Free Pascal already creates and uses some WebAssembly globals, which are considered special and are part of the Basic C ABI, which Free Pascal supports.

__stack_pointer

WebAssembly has an evaluation stack, which holds local variables, stack frames and temporary values. However, this stack is not visible in linear memory. This means that you cannot take the address of a value on this stack. Another restriction is that it can only hold the 4 basic WebAssembly types (int32, int64, float32, float64). To avoid these restrictions, Free Pascal maintains a second stack in linear memory. The WebAssembly global __stack_pointer points to the top of this stack. It is always 16-byte aligned.

TLS-related globals

When multithreading is enabled, the linker creates the following globals:

  • __tls_size - the total size of the thread local block of the program. This is the sum of the sizes of all threadvars, plus padding.
  • __tls_align - the alignment requirement for the thread local block.
  • __tls_base - initialized to 0, but can be set by the function __wasm_init_tls, which is created by the linker. All threadvar accesses, created by the compiler take the address of this variable and add an offset.

Pascal syntax proposal

WebAssembly globals are not yet implemented in Free Pascal. This section discusses the syntax for a possible language extension for supporting them.

var
  a: LongInt; wasmglobal;  // FPC's name mangling applies
  aa: LongInt = 5; wasmglobal;  // initialized global
  b: LongInt; wasmglobal name 'x';  // FPC's name mangling is not applied
  c: LongInt; wasmglobal; external name 'q';  // external, declared in a different unit, or .o module
  d: LongInt; wasmglobal; import name 'ddd';  // an import for the final .wasm module

const
  ccc: LongInt = 10; wasmglobal;  // immutable global

TODO: can we achieve this without introducing a new keyword?
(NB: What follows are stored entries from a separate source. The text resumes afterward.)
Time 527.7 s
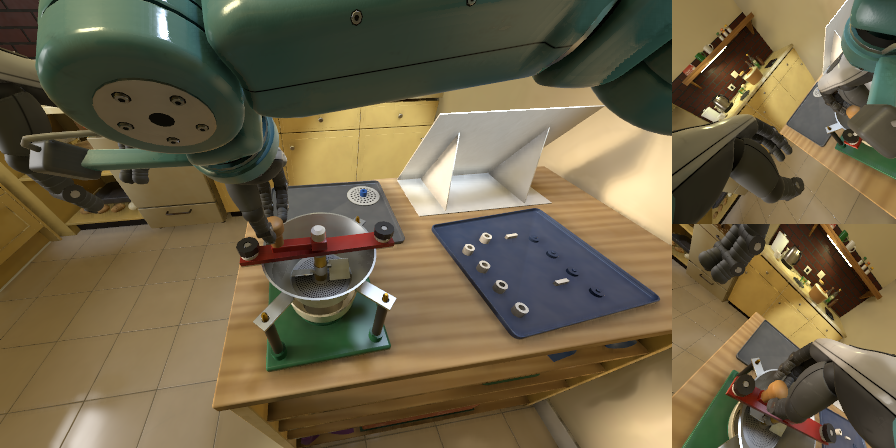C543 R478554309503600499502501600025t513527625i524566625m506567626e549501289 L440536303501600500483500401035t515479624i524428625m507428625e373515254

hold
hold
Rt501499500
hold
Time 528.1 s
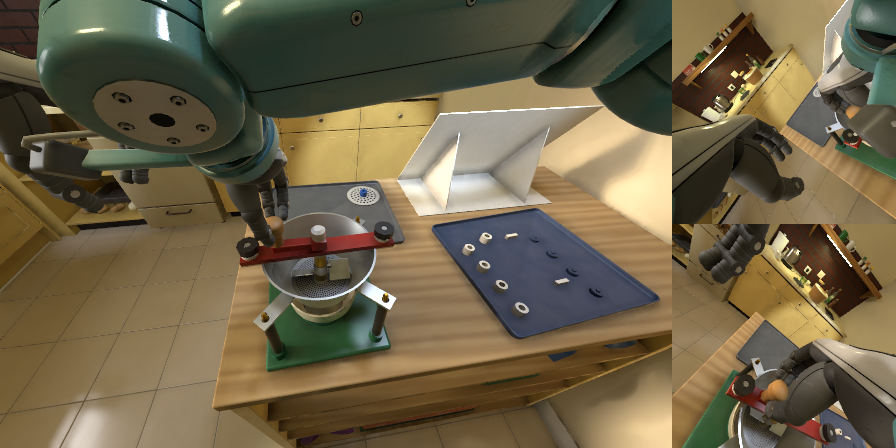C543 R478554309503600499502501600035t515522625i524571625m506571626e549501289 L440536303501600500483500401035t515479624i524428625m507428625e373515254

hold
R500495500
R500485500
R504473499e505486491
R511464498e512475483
Introducing a new keyword can break existing code, if it happens to use the new keyword as a variable name, for example, the following code would break:

var
  a: Longint;
  wasmglobal: Boolean;

Supported types:

  • LongInt (32-bit signed int) - mapped to i32
  • LongWord (32-bit unsigned int) - mapped to i32
  • Int64 (64-bit signed int) - mapped to i64
  • QWord (64-bit unsigned int) - mapped to i64
  • Single - mapped to f32
  • Double - mapped to f64
  • Pointer (typed or untyped) - mapped to i32

Unsupported types:

  • enum
  • set
  • string
  • class
  • object
  • record
  • smallint/shortint/byte/word
  • char
  • boolean

Some of the unsupported types can be supported in the future (good candidates are smallint/shortint/byte/word, boolean, char and enums). However, we generally don't want to cram all possible Pascal types. Wasmglobals are a very special feature, used for communicating with the WebAssembly hosting environment, they are not a replacement for normal Pascal global variables or threadvars.

Restrictions:

  • You cannot take the address of a wasmglobal.
  • You cannot pass them as var, constref or out parameters.
  • You cannot declare them in the local variables section of a procedure/function.
  • ABSOLUTE is not supported, neither as a wasmglobal source, nor as a wasmglobal destination.
  • TODO: initial value restrictions???